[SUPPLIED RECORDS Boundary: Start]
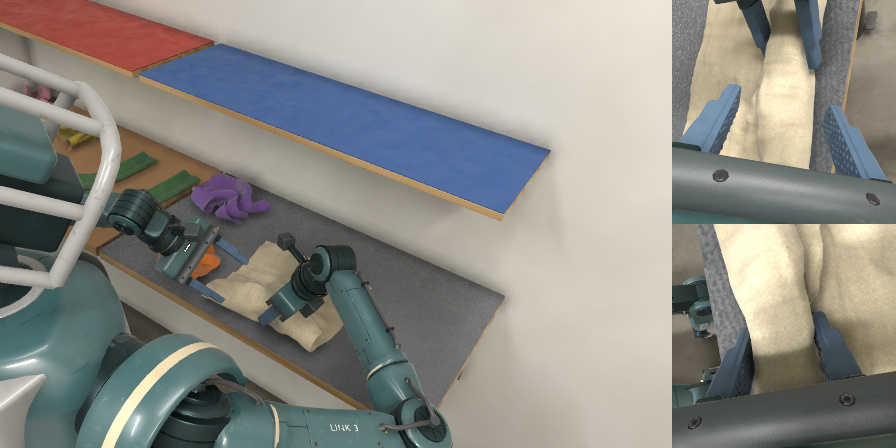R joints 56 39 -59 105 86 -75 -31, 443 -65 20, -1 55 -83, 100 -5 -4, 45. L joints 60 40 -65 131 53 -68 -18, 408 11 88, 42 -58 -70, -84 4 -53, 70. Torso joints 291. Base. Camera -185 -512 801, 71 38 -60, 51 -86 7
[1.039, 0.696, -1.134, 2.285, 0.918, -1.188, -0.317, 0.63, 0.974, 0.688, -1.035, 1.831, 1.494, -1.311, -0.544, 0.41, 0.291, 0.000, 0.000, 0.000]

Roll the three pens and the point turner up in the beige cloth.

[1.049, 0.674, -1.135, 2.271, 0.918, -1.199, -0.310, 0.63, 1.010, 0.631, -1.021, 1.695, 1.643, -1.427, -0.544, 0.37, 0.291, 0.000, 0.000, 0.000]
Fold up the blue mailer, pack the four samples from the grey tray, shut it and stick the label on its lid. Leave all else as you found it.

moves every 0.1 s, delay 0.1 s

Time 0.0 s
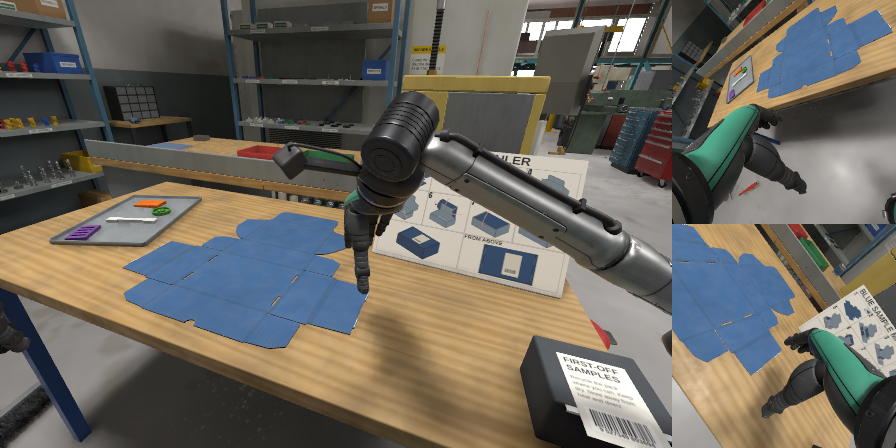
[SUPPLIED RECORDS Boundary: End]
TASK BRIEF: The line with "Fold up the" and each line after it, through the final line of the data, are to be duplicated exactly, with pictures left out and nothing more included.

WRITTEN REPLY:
Fold up the blue mailer, pack the four samples from the grey tray, shut it and stick the label on its lid. Leave all else as you found it.

moves every 0.1 s, delay 0.1 s

Time 0.0 s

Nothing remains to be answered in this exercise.